La riqueza de las naciones
La riqueza de las naciones El gobierno de un estado de esa clase confía en esta capacidad y disposición de sus súbditos a prestarle dinero en coyunturas extraordinarias. Sabe que puede contar con la posibilidad de endeudarse, y por tanto se considera libre del deber de ahorrar.
En una etapa ruda de la sociedad no hay grandes capitales comerciales e industriales. Los individuos que atesoran todo el dinero que ahorran y que ocultan su tesoro lo hacen porque desconfían en la justicia del gobierno… En tal estado de cosas habrá muy pocas personas capaces de prestar dinero al gobierno ante necesidades extraordinarias, y ninguna dispuesta a hacerlo. El soberano percibe que deberá hacer frente a esas exigencias mediante el ahorro, puesto que el endeudamiento le resultará absolutamente imposible. Esta percepción estimula aún más su disposición natural a ahorrar.

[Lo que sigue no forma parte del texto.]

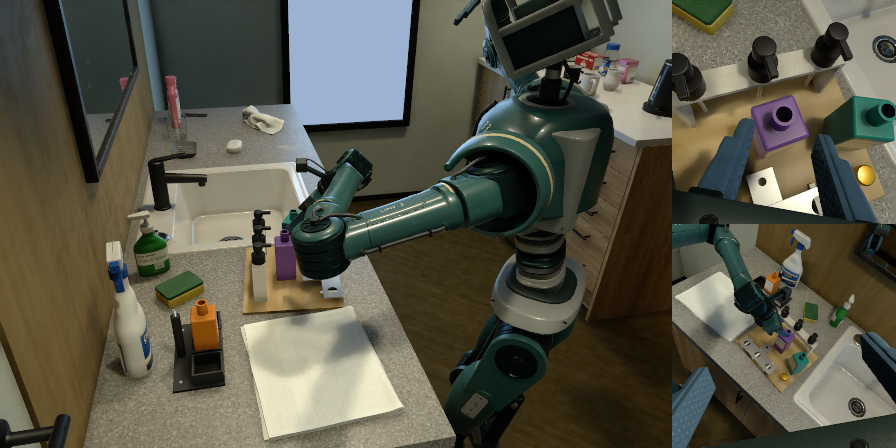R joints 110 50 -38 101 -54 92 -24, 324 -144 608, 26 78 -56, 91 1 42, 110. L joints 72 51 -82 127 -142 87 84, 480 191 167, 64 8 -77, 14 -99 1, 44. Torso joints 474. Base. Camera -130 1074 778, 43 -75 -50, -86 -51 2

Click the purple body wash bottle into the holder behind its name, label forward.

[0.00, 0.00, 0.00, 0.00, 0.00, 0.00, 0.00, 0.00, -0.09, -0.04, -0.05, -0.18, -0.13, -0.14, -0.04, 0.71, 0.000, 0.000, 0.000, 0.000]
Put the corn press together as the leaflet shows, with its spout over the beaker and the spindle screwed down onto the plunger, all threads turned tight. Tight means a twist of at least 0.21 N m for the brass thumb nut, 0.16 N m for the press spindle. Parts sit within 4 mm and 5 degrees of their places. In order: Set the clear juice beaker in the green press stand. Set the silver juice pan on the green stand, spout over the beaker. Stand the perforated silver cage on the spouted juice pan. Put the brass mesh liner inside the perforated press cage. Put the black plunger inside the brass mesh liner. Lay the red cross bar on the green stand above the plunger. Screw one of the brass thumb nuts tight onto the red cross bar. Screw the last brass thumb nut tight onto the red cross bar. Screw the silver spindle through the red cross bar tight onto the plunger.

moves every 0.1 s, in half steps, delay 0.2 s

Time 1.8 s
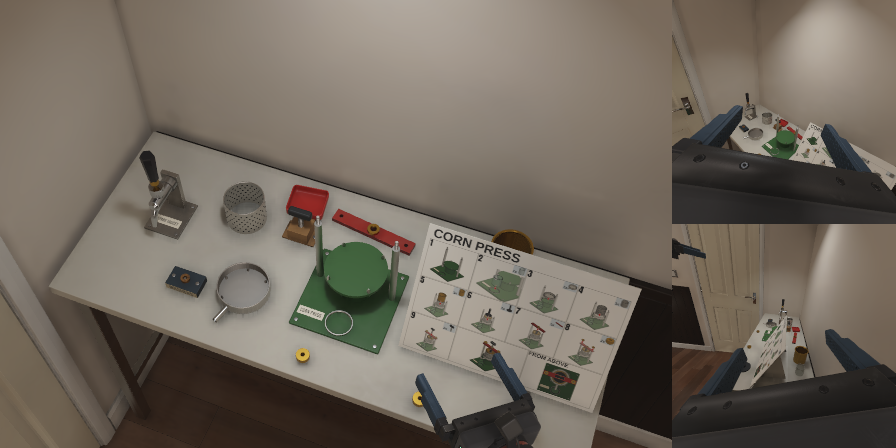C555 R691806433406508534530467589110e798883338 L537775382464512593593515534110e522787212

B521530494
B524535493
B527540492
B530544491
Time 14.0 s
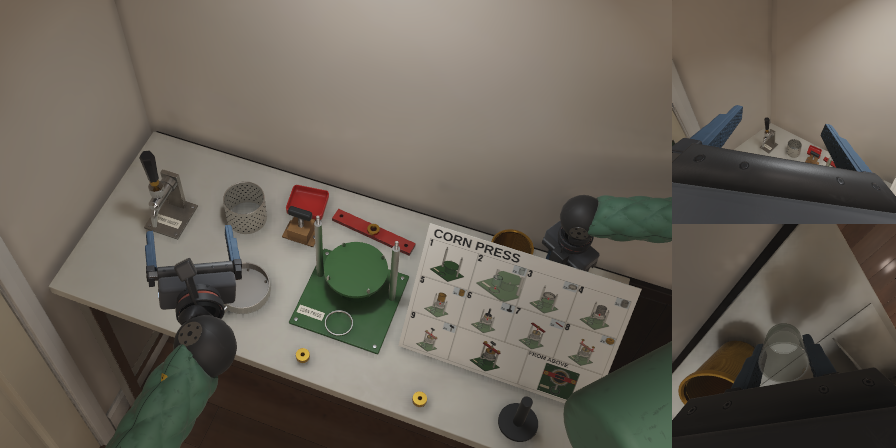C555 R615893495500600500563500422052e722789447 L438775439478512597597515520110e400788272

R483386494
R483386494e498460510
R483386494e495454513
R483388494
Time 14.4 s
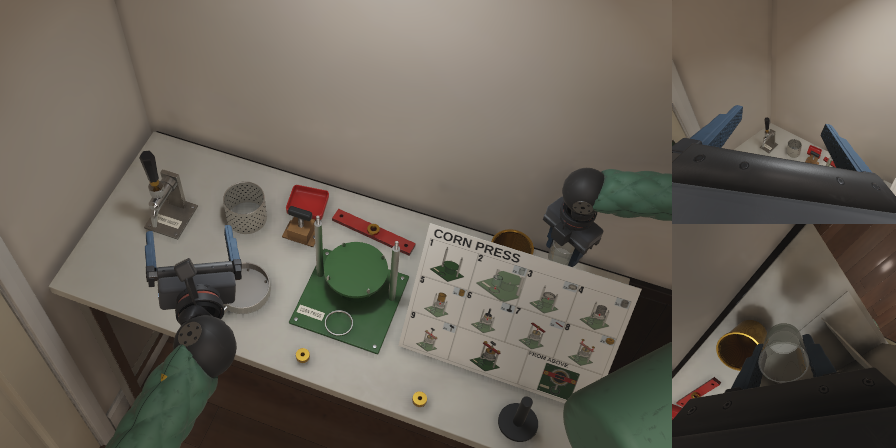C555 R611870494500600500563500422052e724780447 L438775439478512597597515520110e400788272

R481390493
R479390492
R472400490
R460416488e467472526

La evolución de las enormes deudas que oprimen hoy a todas las grandes naciones de Europa, y que a largo plazo probablemente las arruinen, ha sido bastante uniforme. Las naciones, como las personas privadas, han empezado a pedir prestado generalmente contra lo que podría llamarse el crédito personal, sin garantizar o hipotecar ningún fondo específico para el pago de la deuda; cuando este recurso ha fallado, han procedido a endeudarse contra la garantía o hipoteca de fondos determinados.